El siglo XX ha sido el siglo de las devastaciones, de las destrucciones y de las reconstrucciones. Recuerdo que al final de la Segunda Guerra Mundial no se hablaba más que de reconstrucción. Creo recordar los cálculos a que se entregaba una de mis tías bretonas para determinar a qué tipo de villa podía aspirar en la periferia de Lorient como compensación por la pérdida de un apartamento en el centro de la ciudad. Me gustaban las ciudades nuevas que surgían del suelo, las casas modernas con cuarto de baño y calefacción central que se distinguían tan radicalmente de los viejos inmuebles de la parte baja de la calle Monge, en París. Mis gustos han cambiado, y aún ha cambiado más la calle Monge. Pero la reconstrucción, en aquella época, era, junto a la música y las películas americanas, el símbolo de una vida limpia, moderna y brillante, el símbolo de la vida a la que yo aspiraba.

El antropólogo de principios del siglo XXI, por su parte, no puede ser sensible más que a los cambios de contexto y de escala que gobiernan hoy toda descripción del espacio. La urbanización del mundo va acompañada de modificaciones en lo que podemos definir como «urbano». Estas modificaciones guardan, naturalmente, relación con la organización de la circulación, de las migraciones y de los desplazamientos de población, con la organización de la confrontación entre la riqueza y la pobreza, pero podemos considerarlas, en sentido más amplio, como una expansión de la violencia bélica, política y social. Y ello porque no hay duda de que es la violencia lo que se encuentra en el origen de las remodelaciones urbanas y sobre todo de las obras de construcción que, en diferentes lugares del mundo, dan a un tiempo testimonio de los enfrentamientos que generaron las ruinas y del voluntarismo que preside las reconstrucciones: violencia de la guerra civil e internacional en Beirut, violencia de la guerra mundial y del enfrentamiento entre el Este y el Oeste en Berlín, violencia social en las periferias parisinas; violencias surgidas justo en el momento en que se piensa estar resolviendo las desigualdades sociales y la separación en guetos mediante la implosión de los conjuntos urbanísticos. También a este respecto resulta ejemplar el derrumbamiento de las torres de Manhattan: traduce un cambio de escala (todos pertenecemos al mismo mundo, para bien y para mal) y el surgimiento de nuevas formas de violencia; es el fruto de la guerra civil planetaria. Añadamos que, en un siglo que privilegia el estereotipo, la copia o el facsímil, el acontecimiento de Manhattan se convertirá sin duda muy pronto en el ejemplo más demostrativo de lo que se podría llamar la paradoja de las ruinas. Paradoja que es preciso comentar: sin duda es en la hora de las destrucciones más generalizadas, en la hora en que existe una mayor capacidad de aniquilamiento, cuando las ruinas van a desaparecer a un tiempo como realidad y como concepto.

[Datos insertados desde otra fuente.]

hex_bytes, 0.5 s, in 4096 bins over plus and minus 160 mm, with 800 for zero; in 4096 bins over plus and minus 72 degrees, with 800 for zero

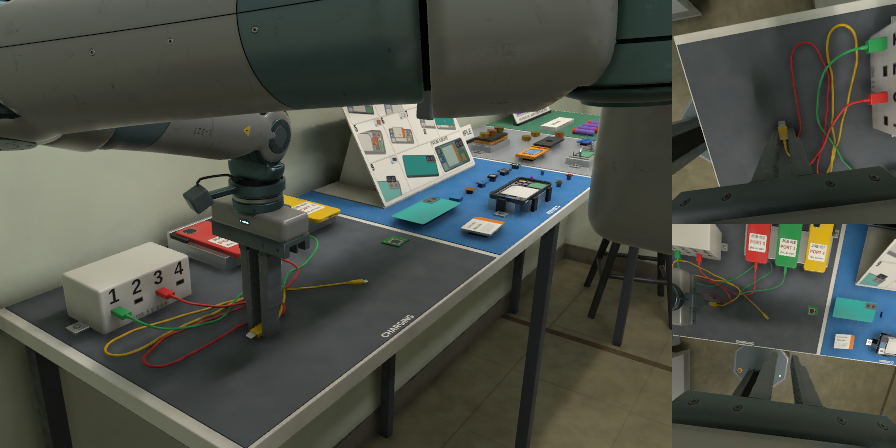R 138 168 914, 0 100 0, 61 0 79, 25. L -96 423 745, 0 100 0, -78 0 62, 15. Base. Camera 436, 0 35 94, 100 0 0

El mundo de la globalización económica y tecnológica es el mundo del tránsito y de la circulación —destacándose todo ello sobre un trasfondo de consumo. Los aeropuertos, las cadenas hoteleras, las autopistas, los supermercados (añadiría de buena gana a esta lista las escasas bases de lanzamiento de cohetes) son no lugares en la medida en que su principal vocación no es territorial, no consiste en crear identidades singulares, relaciones simbólicas y patrimonios comunes, sino más bien en facilitar la circulación (y, por ello, el consumo) en un mundo de dimensiones planetarias.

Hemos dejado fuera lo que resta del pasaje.